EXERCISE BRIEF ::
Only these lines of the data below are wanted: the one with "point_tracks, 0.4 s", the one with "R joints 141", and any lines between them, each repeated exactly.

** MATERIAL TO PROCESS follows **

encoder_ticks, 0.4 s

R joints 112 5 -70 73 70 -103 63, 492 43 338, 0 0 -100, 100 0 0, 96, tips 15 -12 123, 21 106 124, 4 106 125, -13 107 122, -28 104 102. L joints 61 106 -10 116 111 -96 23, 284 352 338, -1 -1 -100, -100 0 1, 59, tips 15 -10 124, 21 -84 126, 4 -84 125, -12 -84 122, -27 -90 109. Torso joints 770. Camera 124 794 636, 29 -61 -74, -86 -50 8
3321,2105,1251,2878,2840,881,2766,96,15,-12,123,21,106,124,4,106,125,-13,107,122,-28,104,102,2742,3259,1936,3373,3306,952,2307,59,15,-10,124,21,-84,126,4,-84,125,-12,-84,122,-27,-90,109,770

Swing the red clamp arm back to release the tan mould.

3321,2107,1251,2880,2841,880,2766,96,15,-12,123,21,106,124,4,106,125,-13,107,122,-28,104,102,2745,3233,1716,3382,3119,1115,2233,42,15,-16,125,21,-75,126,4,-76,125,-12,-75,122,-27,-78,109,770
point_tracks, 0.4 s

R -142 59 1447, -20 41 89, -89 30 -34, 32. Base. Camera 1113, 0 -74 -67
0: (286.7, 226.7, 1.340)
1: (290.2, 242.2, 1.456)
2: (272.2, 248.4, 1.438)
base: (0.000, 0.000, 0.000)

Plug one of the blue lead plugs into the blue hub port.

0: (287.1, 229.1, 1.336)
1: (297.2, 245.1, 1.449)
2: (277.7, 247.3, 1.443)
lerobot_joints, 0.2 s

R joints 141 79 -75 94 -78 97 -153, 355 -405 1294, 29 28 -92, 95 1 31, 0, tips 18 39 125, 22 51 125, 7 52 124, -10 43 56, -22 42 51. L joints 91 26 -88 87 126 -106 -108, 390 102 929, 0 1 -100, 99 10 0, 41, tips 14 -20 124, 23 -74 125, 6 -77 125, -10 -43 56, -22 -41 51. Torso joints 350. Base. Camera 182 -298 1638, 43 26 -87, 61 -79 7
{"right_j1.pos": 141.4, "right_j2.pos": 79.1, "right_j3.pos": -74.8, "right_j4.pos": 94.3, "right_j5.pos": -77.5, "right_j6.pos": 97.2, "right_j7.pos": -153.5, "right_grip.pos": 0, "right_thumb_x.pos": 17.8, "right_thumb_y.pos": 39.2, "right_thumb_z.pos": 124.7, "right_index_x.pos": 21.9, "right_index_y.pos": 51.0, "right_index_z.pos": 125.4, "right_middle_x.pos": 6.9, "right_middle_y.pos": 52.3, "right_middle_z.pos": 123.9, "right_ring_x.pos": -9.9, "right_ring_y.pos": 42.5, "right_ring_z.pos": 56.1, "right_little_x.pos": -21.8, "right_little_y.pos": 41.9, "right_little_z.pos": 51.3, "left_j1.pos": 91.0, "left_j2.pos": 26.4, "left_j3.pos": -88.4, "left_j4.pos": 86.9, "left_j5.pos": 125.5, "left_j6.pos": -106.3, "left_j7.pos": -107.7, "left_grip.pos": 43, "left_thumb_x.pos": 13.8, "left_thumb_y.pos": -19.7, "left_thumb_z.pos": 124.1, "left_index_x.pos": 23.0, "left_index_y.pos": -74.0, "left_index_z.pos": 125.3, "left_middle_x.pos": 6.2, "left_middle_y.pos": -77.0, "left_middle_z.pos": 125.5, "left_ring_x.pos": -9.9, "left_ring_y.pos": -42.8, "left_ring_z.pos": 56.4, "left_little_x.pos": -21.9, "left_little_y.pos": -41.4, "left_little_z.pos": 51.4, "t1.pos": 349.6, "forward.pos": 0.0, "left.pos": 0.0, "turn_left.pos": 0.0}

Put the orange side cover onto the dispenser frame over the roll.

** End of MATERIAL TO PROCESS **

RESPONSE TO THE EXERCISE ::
point_tracks, 0.4 s

R -142 59 1447, -20 41 89, -89 30 -34, 32. Base. Camera 1113, 0 -74 -67
0: (286.7, 226.7, 1.340)
1: (290.2, 242.2, 1.456)
2: (272.2, 248.4, 1.438)
base: (0.000, 0.000, 0.000)

Plug one of the blue lead plugs into the blue hub port.

0: (287.1, 229.1, 1.336)
1: (297.2, 245.1, 1.449)
2: (277.7, 247.3, 1.443)
lerobot_joints, 0.2 s

R joints 141 79 -75 94 -78 97 -153, 355 -405 1294, 29 28 -92, 95 1 31, 0, tips 18 39 125, 22 51 125, 7 52 124, -10 43 56, -22 42 51. L joints 91 26 -88 87 126 -106 -108, 390 102 929, 0 1 -100, 99 10 0, 41, tips 14 -20 124, 23 -74 125, 6 -77 125, -10 -43 56, -22 -41 51. Torso joints 350. Base. Camera 182 -298 1638, 43 26 -87, 61 -79 7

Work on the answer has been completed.